A few people did have a differing opinion…

“YTA. Nice job skewing the question.”

“Are you an asshole for telling her the first time?”

“No cause it wasn’t meant to be offensive but let’s be real, that’s not why your friend is pissed with you or why you were called out of line.”

“She’s mad because you kept arguing a point after she made it clear you upset her.”

“According to you she got mad, and then more mad, and then called you a *ick and got more mad to the point of having to be broken up.”

“All that and you never once stopped to think ‘hey, maybe I should just let it go because she’s obviously getting mad?'”

“You’d rather argue and prove you’re right than let it go and what did it even get you?”

“It literally makes no difference to you how she labels herself and her relationship.”

“So yeah you’re objectively correct and you’ve pissed off a friend for absolutely no gain.”

“Way to go.”  ~champagne-and-sugar

“It’s very possible you crossed the line before this depending on the rhythm of the argument.”

“But this is the point where you were very clearly being an a**hole.”

“If someone tells you to drop the topic of their sex or love life, you do it.”

“Full stop. You were more concerned about being right than you were about your friend’s feelings.

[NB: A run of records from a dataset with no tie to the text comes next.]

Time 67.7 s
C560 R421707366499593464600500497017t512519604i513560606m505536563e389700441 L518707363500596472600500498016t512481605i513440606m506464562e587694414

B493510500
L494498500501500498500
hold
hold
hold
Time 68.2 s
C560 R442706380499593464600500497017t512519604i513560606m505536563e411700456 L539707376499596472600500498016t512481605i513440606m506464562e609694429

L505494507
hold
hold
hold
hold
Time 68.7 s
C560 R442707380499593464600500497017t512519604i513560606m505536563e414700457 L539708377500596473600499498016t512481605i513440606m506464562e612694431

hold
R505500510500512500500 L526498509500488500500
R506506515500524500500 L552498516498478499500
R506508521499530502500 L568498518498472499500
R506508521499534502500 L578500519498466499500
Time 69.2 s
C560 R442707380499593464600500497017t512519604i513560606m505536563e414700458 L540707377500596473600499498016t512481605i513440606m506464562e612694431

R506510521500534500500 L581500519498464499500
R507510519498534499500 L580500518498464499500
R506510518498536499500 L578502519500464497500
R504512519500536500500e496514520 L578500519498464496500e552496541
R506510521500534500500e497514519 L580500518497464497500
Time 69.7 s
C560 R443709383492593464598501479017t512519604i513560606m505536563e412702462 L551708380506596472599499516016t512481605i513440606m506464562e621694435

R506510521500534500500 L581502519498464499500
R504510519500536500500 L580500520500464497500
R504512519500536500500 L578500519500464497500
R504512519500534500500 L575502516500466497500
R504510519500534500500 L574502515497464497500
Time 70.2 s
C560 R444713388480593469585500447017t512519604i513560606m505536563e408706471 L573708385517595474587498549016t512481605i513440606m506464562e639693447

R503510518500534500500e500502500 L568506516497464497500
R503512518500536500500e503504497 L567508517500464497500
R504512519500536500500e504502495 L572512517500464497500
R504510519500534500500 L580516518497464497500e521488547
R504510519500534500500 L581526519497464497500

YTA.”  ~ Capathy

“YTA for everything you said after she got upset.”

“Just because something is true (which it might not be, you don’t know her whole relationship) doesn’t mean it’s kind.”

“And ‘I’m just being honest’ is not a get out of social norms free card.”  ~ MrPairOfBongos

“Gonna go against the grain here and say YTA.”

“Whether you’re right or wrong about it being a sugar baby or prostitution situation, what does it matter?”

“What do you gain by insisting on your point?”

“Which, let’s be real, comes with a tinge of shaming…”

“It’s her business what she does with another adult.”

“Just shrug and go about your business instead of getting into dumb, unproductive arguments that spoil the social ambiance of the group.”  ~ Life_Fantastique

But overall, Reddit had a shared thought…

“NTA. She’s having sex with the guy in exchange for money.”

“Prostitute is an accurate description.”

“I have nothing against prostitutes and she can make her own choices with her own body and you’re out of line if you’re demeaning her for it.”

“But that describes her job there.”  ~ Hi_Im_Dadbot

“NTA – Don’t want to be called a racist, then don’t do racist things.”

“Don’t want to be called a sugarbaby, then maybe don’t be one.”

“If your friend is serious about not liking the label, then maybe she should make a stand and tell this person to stop paying for everything as it is making her feel uncomfortable.”

“Guessing the chances of that are going to be just about nil.”  ~ WoodBoogerSpork

Well OP sounds like Reddit understands your frustration.

Maybe next time have a little more tact.

But it sounds like your friend has big life decisions to make if she can’t be comfortable discussing her current situation.